= Stuart Woolf =

English-Italian historian (1936–2021)

Stuart Joseph Woolf (23 January 1936 – 1 May 2021) was an English-Italian historian.

Woolf was emeritus professor of contemporary history at the Ca' Foscari University of Venice, where he had taught from 1996 to 2006. Prior to this he taught at the European University Institute in Florence from 1984 to 1992 and at the University of Essex where he was Foundation Professor of History beginning in 1975. He previously held appointments at the University of Reading and Pembroke College in the University of Cambridge. He also held a number of visiting appointments at European, American and Australian universities, including Columbia University in New York and the École des hautes études en sciences sociales in Paris.

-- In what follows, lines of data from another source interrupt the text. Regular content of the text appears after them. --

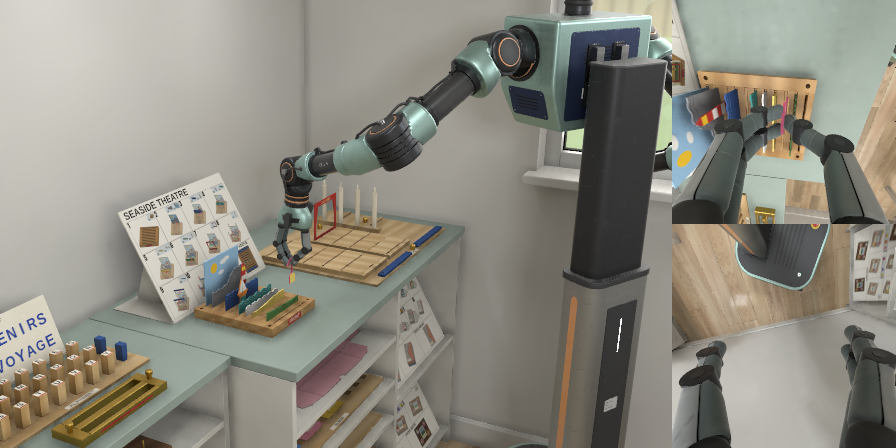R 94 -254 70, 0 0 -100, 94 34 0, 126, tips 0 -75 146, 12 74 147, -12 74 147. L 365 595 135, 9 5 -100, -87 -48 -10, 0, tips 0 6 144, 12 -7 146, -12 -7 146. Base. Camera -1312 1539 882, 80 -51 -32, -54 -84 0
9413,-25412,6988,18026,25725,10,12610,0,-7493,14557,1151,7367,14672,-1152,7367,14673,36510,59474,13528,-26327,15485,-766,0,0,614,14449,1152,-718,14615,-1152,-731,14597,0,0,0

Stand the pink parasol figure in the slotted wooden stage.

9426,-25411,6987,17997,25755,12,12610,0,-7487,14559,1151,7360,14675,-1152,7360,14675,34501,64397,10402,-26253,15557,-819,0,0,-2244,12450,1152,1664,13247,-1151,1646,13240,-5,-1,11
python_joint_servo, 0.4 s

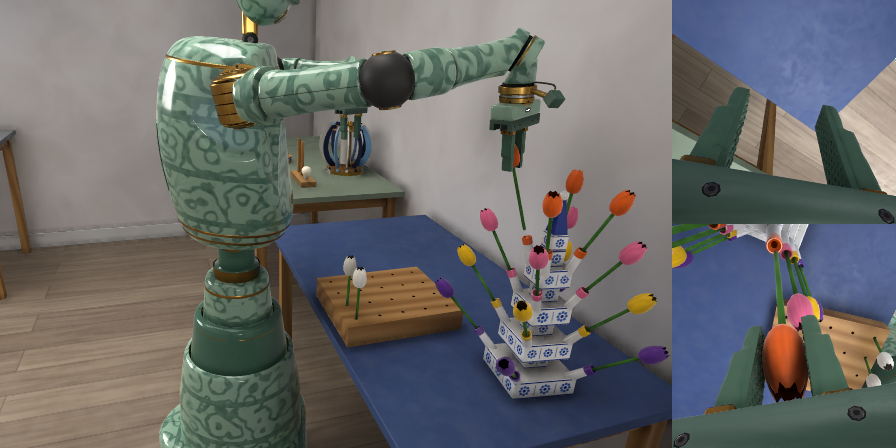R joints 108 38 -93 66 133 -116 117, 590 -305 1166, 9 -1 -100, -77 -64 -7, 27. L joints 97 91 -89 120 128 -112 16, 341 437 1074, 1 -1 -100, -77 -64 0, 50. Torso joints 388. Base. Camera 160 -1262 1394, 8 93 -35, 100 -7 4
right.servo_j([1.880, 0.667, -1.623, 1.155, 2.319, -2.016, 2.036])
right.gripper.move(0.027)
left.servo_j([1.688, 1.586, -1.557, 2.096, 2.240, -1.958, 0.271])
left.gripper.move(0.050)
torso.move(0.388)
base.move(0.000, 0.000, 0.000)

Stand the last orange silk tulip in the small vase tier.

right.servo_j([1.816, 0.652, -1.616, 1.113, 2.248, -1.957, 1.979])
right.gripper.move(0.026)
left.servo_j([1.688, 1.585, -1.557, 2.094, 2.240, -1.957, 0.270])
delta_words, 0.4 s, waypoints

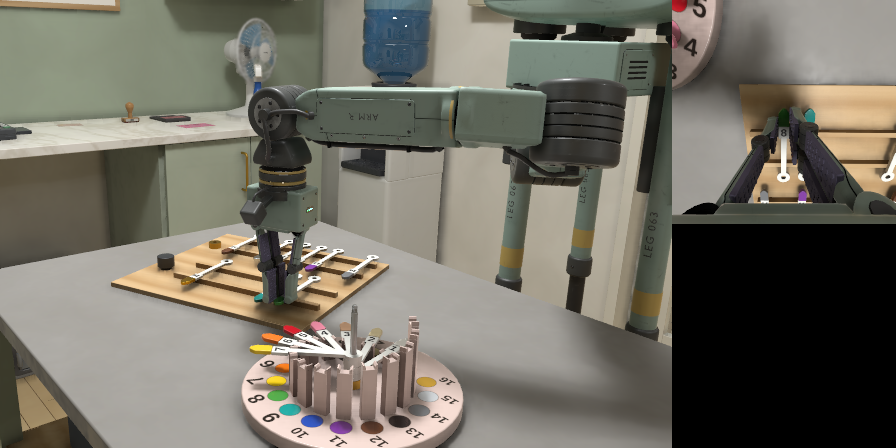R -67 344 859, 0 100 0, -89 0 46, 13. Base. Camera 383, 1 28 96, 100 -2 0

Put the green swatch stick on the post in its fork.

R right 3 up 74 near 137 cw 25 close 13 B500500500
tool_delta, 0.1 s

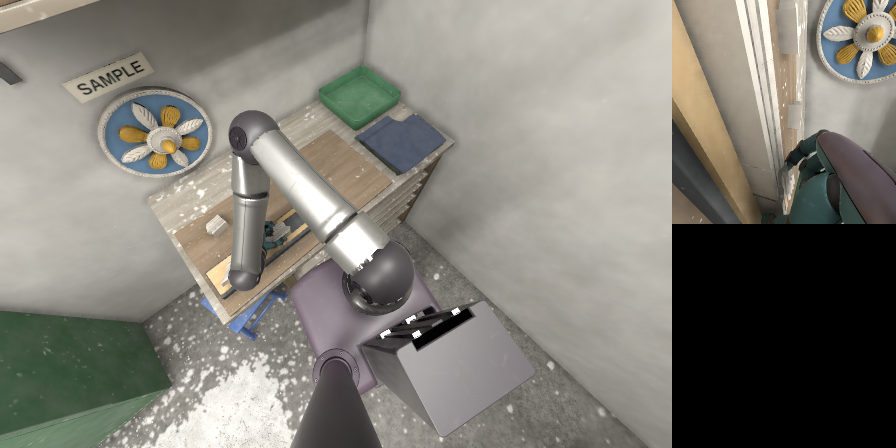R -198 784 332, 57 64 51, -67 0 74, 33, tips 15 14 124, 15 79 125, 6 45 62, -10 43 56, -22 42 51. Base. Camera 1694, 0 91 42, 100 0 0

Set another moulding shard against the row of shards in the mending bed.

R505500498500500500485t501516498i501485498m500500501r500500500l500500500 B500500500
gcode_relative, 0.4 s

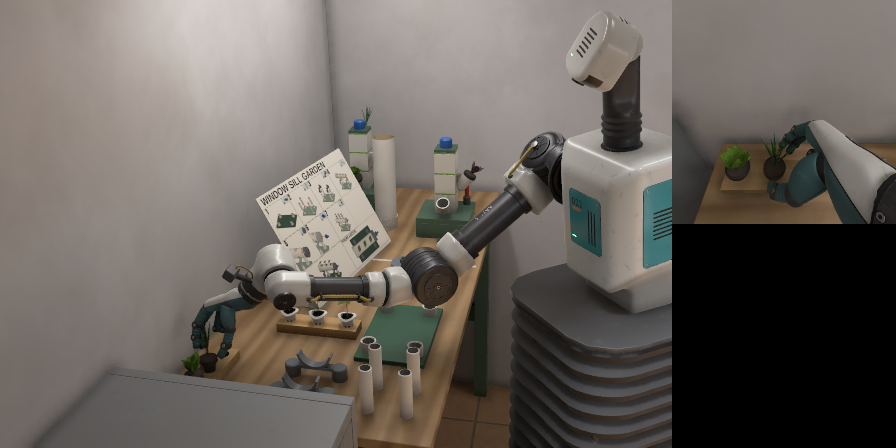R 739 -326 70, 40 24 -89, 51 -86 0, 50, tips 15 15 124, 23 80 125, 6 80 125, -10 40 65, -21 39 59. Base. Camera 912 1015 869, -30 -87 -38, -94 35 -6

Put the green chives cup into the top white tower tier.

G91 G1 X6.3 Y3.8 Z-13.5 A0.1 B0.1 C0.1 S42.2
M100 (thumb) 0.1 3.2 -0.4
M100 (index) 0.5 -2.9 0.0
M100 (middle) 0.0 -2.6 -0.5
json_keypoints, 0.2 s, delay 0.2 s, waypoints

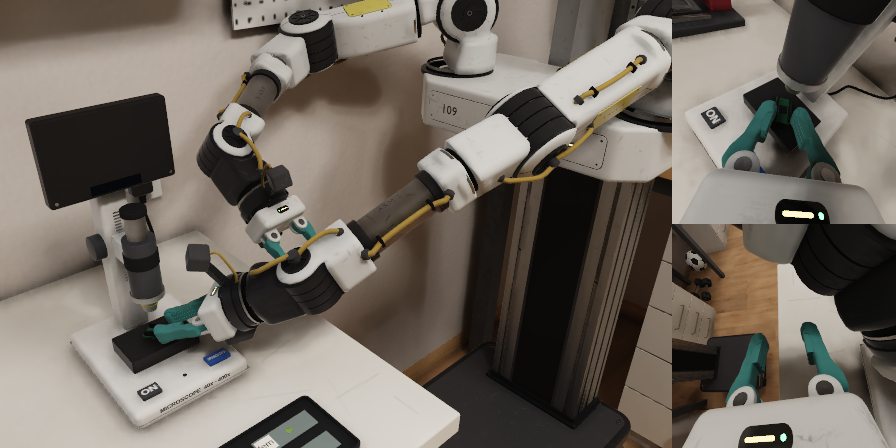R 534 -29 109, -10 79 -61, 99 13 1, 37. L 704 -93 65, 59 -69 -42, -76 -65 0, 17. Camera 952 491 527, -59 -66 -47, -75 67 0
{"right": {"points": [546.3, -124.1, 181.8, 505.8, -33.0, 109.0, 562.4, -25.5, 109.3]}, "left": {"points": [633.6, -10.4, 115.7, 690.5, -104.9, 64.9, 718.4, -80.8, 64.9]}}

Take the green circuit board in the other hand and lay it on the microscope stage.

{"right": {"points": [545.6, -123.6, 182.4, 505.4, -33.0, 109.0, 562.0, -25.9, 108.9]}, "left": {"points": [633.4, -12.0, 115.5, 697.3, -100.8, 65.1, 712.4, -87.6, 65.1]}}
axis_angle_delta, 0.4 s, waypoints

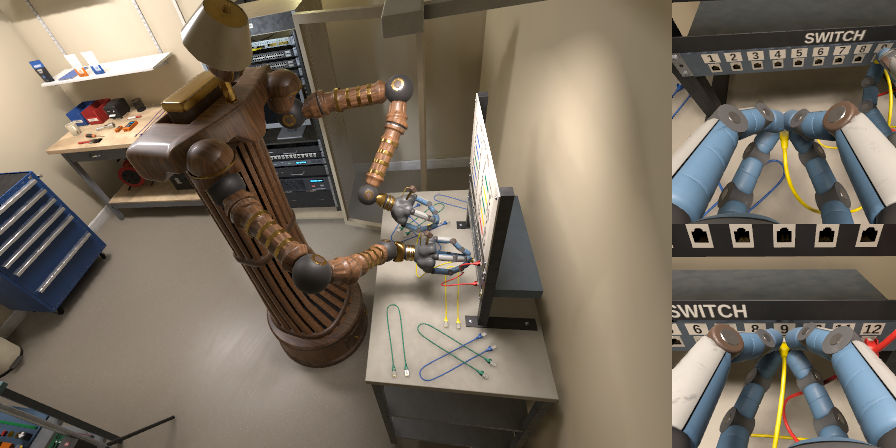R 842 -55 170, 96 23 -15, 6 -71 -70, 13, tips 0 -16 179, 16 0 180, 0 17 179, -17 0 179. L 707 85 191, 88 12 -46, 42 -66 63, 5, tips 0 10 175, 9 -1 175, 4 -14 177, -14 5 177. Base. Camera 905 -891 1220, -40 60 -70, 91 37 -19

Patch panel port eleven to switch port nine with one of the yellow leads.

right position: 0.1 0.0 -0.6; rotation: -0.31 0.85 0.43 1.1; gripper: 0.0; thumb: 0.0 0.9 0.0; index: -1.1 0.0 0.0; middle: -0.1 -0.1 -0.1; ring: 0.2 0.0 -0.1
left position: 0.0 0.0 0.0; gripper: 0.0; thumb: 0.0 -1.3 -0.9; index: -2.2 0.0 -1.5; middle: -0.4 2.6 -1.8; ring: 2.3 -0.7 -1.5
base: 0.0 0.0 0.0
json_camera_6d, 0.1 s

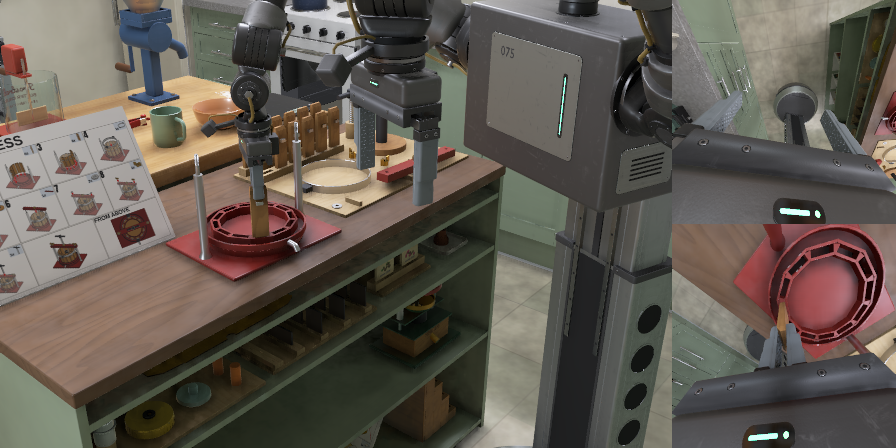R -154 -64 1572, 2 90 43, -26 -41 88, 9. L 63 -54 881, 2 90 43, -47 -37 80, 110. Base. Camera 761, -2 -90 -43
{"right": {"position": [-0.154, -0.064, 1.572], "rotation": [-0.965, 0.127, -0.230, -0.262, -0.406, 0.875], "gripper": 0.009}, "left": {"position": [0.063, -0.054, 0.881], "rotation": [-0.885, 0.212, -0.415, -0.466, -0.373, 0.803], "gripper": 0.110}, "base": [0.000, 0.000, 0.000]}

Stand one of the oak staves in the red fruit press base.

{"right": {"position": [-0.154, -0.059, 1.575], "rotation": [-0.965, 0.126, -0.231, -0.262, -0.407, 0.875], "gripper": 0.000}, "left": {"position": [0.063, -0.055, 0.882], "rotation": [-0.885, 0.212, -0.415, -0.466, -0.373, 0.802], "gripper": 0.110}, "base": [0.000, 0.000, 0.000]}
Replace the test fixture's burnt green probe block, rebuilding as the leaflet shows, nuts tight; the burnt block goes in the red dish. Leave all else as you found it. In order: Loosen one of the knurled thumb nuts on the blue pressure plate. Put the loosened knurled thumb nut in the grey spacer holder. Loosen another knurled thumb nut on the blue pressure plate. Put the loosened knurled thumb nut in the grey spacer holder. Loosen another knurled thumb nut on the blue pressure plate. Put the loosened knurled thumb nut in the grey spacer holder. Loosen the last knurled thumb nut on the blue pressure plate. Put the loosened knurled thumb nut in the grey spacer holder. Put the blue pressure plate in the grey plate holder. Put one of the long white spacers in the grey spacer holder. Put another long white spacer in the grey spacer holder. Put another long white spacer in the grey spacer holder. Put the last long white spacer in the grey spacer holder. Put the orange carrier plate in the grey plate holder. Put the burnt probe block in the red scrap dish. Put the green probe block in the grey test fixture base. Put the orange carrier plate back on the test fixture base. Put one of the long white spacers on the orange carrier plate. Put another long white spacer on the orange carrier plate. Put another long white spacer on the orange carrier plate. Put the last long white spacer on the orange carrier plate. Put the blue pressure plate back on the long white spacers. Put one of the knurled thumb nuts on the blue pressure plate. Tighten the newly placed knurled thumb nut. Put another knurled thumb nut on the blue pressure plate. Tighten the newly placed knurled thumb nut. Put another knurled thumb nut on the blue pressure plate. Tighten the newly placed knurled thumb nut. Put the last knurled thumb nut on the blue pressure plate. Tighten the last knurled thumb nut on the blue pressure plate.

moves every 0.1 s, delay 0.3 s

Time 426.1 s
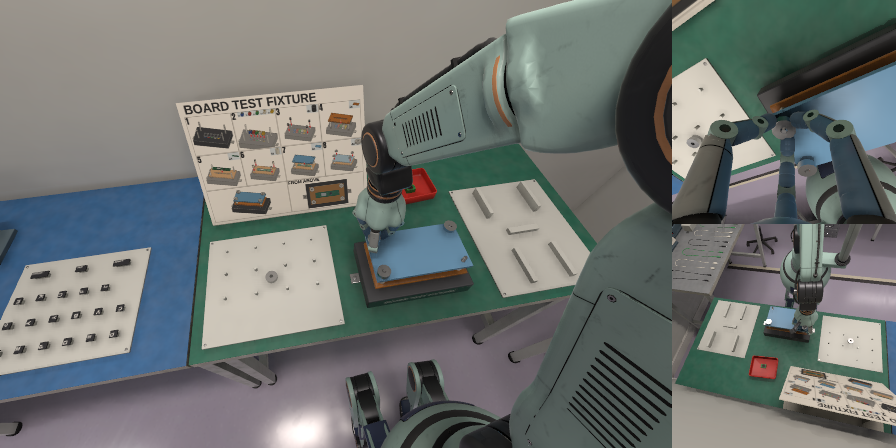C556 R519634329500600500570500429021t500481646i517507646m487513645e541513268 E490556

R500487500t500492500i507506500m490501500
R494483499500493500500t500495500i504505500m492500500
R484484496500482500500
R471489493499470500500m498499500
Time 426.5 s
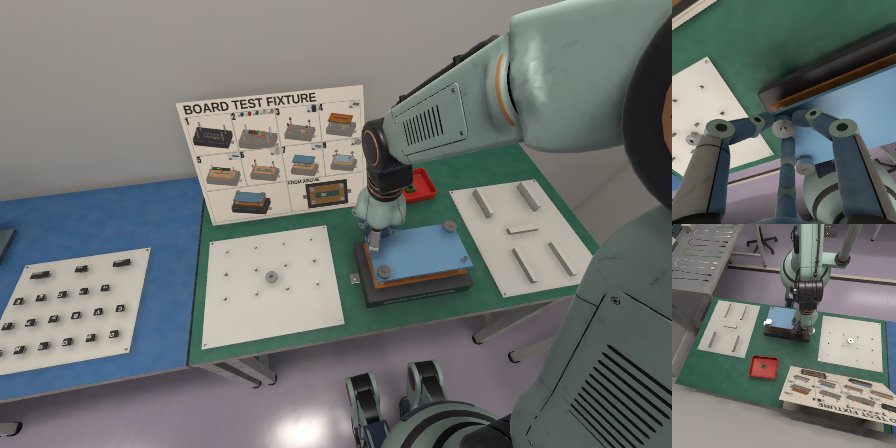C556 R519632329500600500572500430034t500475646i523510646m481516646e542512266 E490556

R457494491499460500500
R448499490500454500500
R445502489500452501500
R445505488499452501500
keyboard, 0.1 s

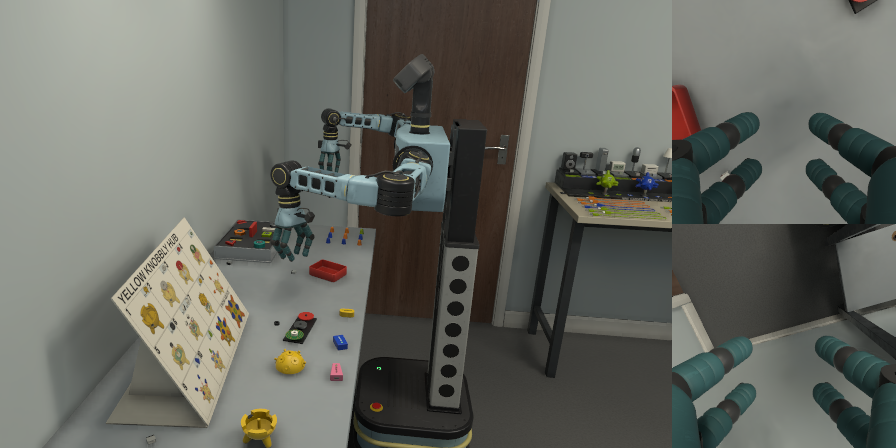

Educated at St Marylebone Grammar School he attended Merton College in the University of Oxford, graduating in 1956. Tutored by Roger Highfield and J. M. Roberts, he subsequently undertook research toward a doctoral degree under the supervision of H. R. Trevor-Roper. His research was on the domestic economic practices of three early modern aristocratic families in Piedmont during the seventeenth and eighteenth centuries. Woolf submitted his thesis and received his DPhil in 1960. During this period he formed a close relationship with the noted scholar of the Enlightenment Franco Venturi. A year at St. Antony's College, Oxford, in the company of its warden William Deakin, combined with Venturi's influence, turned his interests to modern and contemporary history, in particular to the history of Fascism and its opponents.

In the 1970s and 1980s, while at Essex and the EUI, Woolf expanded his interests to include Europe under Napoleon, the use of statistics in the age of the French Revolution, the history of poverty, and the comparative history of Nationalism.

== Personal life ==
Woolf was born and grew up in London, in an orthodox Jewish family, the youngest of three sons of Adolph Woolf (1898-1983), a furrier, and Regina Woolf (née Frei, 1907-1996), a native of Metz who grew up in Luxembourg. His eldest brother Cyril became a physician and emigrated to Canada; another brother, David, became a scholar of Italian literature at the Australian National University.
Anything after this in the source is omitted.